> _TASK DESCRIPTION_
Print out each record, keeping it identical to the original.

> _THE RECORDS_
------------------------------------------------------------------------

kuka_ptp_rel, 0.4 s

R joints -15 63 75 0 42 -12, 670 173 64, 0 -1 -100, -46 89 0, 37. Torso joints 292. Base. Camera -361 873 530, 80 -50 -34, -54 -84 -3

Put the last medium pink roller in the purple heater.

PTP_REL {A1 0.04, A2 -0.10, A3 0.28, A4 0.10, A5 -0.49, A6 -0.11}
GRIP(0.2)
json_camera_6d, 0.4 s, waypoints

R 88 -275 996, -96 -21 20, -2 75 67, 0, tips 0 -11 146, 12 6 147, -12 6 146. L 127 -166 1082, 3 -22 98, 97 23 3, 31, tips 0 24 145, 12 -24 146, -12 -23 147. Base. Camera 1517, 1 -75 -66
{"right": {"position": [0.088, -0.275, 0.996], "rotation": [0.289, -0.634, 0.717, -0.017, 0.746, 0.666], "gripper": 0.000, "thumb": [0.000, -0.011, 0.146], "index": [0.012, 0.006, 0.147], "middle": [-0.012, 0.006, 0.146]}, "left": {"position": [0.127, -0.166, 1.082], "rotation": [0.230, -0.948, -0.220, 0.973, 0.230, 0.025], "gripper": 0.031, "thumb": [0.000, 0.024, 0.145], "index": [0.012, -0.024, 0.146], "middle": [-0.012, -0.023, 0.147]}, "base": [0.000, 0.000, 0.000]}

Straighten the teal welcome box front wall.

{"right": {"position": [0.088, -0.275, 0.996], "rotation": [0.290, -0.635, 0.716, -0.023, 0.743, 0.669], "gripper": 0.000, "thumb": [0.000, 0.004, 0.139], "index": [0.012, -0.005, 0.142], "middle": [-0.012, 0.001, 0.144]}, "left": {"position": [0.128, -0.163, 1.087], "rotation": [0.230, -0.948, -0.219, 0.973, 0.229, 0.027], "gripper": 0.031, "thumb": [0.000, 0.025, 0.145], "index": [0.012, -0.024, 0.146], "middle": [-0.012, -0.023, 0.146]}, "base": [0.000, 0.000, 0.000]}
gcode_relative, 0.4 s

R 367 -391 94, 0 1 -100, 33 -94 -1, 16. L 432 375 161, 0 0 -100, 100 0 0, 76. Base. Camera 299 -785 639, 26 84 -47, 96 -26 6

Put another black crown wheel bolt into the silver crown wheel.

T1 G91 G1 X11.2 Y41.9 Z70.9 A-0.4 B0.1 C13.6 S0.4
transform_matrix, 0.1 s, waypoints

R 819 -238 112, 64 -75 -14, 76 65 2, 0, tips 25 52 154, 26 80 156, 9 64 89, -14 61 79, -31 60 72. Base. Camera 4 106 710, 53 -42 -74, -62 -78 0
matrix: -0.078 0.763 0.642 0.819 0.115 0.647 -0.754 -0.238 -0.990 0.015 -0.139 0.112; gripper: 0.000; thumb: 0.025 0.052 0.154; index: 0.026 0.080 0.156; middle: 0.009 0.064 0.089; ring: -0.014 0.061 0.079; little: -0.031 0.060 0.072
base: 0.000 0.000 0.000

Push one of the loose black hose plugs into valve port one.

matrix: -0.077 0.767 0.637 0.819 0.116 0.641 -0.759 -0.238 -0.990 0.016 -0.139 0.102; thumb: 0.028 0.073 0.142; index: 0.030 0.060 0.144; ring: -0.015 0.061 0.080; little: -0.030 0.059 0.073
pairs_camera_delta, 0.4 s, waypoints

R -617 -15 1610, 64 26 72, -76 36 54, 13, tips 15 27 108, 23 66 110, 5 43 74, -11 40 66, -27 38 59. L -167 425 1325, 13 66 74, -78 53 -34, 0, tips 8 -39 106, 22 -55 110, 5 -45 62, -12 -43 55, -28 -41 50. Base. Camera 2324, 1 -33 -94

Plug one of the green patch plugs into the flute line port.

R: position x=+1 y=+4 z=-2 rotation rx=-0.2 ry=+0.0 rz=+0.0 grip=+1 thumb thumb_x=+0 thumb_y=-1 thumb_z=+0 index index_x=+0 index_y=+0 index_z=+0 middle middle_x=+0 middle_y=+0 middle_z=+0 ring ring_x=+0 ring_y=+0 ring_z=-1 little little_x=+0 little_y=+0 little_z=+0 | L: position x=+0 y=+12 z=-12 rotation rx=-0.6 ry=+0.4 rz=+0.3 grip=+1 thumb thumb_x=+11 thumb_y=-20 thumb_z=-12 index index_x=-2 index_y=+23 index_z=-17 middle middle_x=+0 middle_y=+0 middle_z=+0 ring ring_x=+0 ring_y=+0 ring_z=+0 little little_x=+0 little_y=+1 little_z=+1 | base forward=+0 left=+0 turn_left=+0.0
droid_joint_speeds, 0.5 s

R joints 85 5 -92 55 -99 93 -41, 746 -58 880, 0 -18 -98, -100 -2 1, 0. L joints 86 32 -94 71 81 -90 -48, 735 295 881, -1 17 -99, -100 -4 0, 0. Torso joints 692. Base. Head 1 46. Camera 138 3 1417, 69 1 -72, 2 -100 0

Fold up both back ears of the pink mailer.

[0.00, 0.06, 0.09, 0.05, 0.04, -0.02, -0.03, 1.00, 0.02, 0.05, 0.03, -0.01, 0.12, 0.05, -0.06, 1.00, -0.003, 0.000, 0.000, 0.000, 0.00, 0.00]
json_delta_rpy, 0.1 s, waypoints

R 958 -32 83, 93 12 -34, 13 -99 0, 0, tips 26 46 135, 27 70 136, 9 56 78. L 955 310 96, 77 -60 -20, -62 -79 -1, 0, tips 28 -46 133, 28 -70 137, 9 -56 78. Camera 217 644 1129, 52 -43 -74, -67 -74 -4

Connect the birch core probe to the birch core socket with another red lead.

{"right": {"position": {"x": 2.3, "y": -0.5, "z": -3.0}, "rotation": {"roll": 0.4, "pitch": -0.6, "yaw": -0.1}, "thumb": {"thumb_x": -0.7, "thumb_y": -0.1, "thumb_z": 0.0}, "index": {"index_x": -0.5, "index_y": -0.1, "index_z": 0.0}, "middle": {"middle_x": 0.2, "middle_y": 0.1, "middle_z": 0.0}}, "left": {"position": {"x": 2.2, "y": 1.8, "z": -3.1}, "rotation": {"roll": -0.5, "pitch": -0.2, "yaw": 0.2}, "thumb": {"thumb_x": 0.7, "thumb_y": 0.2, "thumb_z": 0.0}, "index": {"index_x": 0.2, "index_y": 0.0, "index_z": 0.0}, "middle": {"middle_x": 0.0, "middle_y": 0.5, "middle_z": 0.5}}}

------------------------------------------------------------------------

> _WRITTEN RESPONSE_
kuka_ptp_rel, 0.4 s

R joints -15 63 75 0 42 -12, 670 173 64, 0 -1 -100, -46 89 0, 37. Torso joints 292. Base. Camera -361 873 530, 80 -50 -34, -54 -84 -3

Put the last medium pink roller in the purple heater.

PTP_REL {A1 0.04, A2 -0.10, A3 0.28, A4 0.10, A5 -0.49, A6 -0.11}
GRIP(0.2)
json_camera_6d, 0.4 s, waypoints

R 88 -275 996, -96 -21 20, -2 75 67, 0, tips 0 -11 146, 12 6 147, -12 6 146. L 127 -166 1082, 3 -22 98, 97 23 3, 31, tips 0 24 145, 12 -24 146, -12 -23 147. Base. Camera 1517, 1 -75 -66
{"right": {"position": [0.088, -0.275, 0.996], "rotation": [0.289, -0.634, 0.717, -0.017, 0.746, 0.666], "gripper": 0.000, "thumb": [0.000, -0.011, 0.146], "index": [0.012, 0.006, 0.147], "middle": [-0.012, 0.006, 0.146]}, "left": {"position": [0.127, -0.166, 1.082], "rotation": [0.230, -0.948, -0.220, 0.973, 0.230, 0.025], "gripper": 0.031, "thumb": [0.000, 0.024, 0.145], "index": [0.012, -0.024, 0.146], "middle": [-0.012, -0.023, 0.147]}, "base": [0.000, 0.000, 0.000]}

Straighten the teal welcome box front wall.

{"right": {"position": [0.088, -0.275, 0.996], "rotation": [0.290, -0.635, 0.716, -0.023, 0.743, 0.669], "gripper": 0.000, "thumb": [0.000, 0.004, 0.139], "index": [0.012, -0.005, 0.142], "middle": [-0.012, 0.001, 0.144]}, "left": {"position": [0.128, -0.163, 1.087], "rotation": [0.230, -0.948, -0.219, 0.973, 0.229, 0.027], "gripper": 0.031, "thumb": [0.000, 0.025, 0.145], "index": [0.012, -0.024, 0.146], "middle": [-0.012, -0.023, 0.146]}, "base": [0.000, 0.000, 0.000]}
gcode_relative, 0.4 s

R 367 -391 94, 0 1 -100, 33 -94 -1, 16. L 432 375 161, 0 0 -100, 100 0 0, 76. Base. Camera 299 -785 639, 26 84 -47, 96 -26 6

Put another black crown wheel bolt into the silver crown wheel.

T1 G91 G1 X11.2 Y41.9 Z70.9 A-0.4 B0.1 C13.6 S0.4
transform_matrix, 0.1 s, waypoints

R 819 -238 112, 64 -75 -14, 76 65 2, 0, tips 25 52 154, 26 80 156, 9 64 89, -14 61 79, -31 60 72. Base. Camera 4 106 710, 53 -42 -74, -62 -78 0
matrix: -0.078 0.763 0.642 0.819 0.115 0.647 -0.754 -0.238 -0.990 0.015 -0.139 0.112; gripper: 0.000; thumb: 0.025 0.052 0.154; index: 0.026 0.080 0.156; middle: 0.009 0.064 0.089; ring: -0.014 0.061 0.079; little: -0.031 0.060 0.072
base: 0.000 0.000 0.000

Push one of the loose black hose plugs into valve port one.

matrix: -0.077 0.767 0.637 0.819 0.116 0.641 -0.759 -0.238 -0.990 0.016 -0.139 0.102; thumb: 0.028 0.073 0.142; index: 0.030 0.060 0.144; ring: -0.015 0.061 0.080; little: -0.030 0.059 0.073
pairs_camera_delta, 0.4 s, waypoints

R -617 -15 1610, 64 26 72, -76 36 54, 13, tips 15 27 108, 23 66 110, 5 43 74, -11 40 66, -27 38 59. L -167 425 1325, 13 66 74, -78 53 -34, 0, tips 8 -39 106, 22 -55 110, 5 -45 62, -12 -43 55, -28 -41 50. Base. Camera 2324, 1 -33 -94

Plug one of the green patch plugs into the flute line port.

R: position x=+1 y=+4 z=-2 rotation rx=-0.2 ry=+0.0 rz=+0.0 grip=+1 thumb thumb_x=+0 thumb_y=-1 thumb_z=+0 index index_x=+0 index_y=+0 index_z=+0 middle middle_x=+0 middle_y=+0 middle_z=+0 ring ring_x=+0 ring_y=+0 ring_z=-1 little little_x=+0 little_y=+0 little_z=+0 | L: position x=+0 y=+12 z=-12 rotation rx=-0.6 ry=+0.4 rz=+0.3 grip=+1 thumb thumb_x=+11 thumb_y=-20 thumb_z=-12 index index_x=-2 index_y=+23 index_z=-17 middle middle_x=+0 middle_y=+0 middle_z=+0 ring ring_x=+0 ring_y=+0 ring_z=+0 little little_x=+0 little_y=+1 little_z=+1 | base forward=+0 left=+0 turn_left=+0.0
droid_joint_speeds, 0.5 s

R joints 85 5 -92 55 -99 93 -41, 746 -58 880, 0 -18 -98, -100 -2 1, 0. L joints 86 32 -94 71 81 -90 -48, 735 295 881, -1 17 -99, -100 -4 0, 0. Torso joints 692. Base. Head 1 46. Camera 138 3 1417, 69 1 -72, 2 -100 0

Fold up both back ears of the pink mailer.

[0.00, 0.06, 0.09, 0.05, 0.04, -0.02, -0.03, 1.00, 0.02, 0.05, 0.03, -0.01, 0.12, 0.05, -0.06, 1.00, -0.003, 0.000, 0.000, 0.000, 0.00, 0.00]
json_delta_rpy, 0.1 s, waypoints

R 958 -32 83, 93 12 -34, 13 -99 0, 0, tips 26 46 135, 27 70 136, 9 56 78. L 955 310 96, 77 -60 -20, -62 -79 -1, 0, tips 28 -46 133, 28 -70 137, 9 -56 78. Camera 217 644 1129, 52 -43 -74, -67 -74 -4

Connect the birch core probe to the birch core socket with another red lead.

{"right": {"position": {"x": 2.3, "y": -0.5, "z": -3.0}, "rotation": {"roll": 0.4, "pitch": -0.6, "yaw": -0.1}, "thumb": {"thumb_x": -0.7, "thumb_y": -0.1, "thumb_z": 0.0}, "index": {"index_x": -0.5, "index_y": -0.1, "index_z": 0.0}, "middle": {"middle_x": 0.2, "middle_y": 0.1, "middle_z": 0.0}}, "left": {"position": {"x": 2.2, "y": 1.8, "z": -3.1}, "rotation": {"roll": -0.5, "pitch": -0.2, "yaw": 0.2}, "thumb": {"thumb_x": 0.7, "thumb_y": 0.2, "thumb_z": 0.0}, "index": {"index_x": 0.2, "index_y": 0.0, "index_z": 0.0}, "middle": {"middle_x": 0.0, "middle_y": 0.5, "middle_z": 0.5}}}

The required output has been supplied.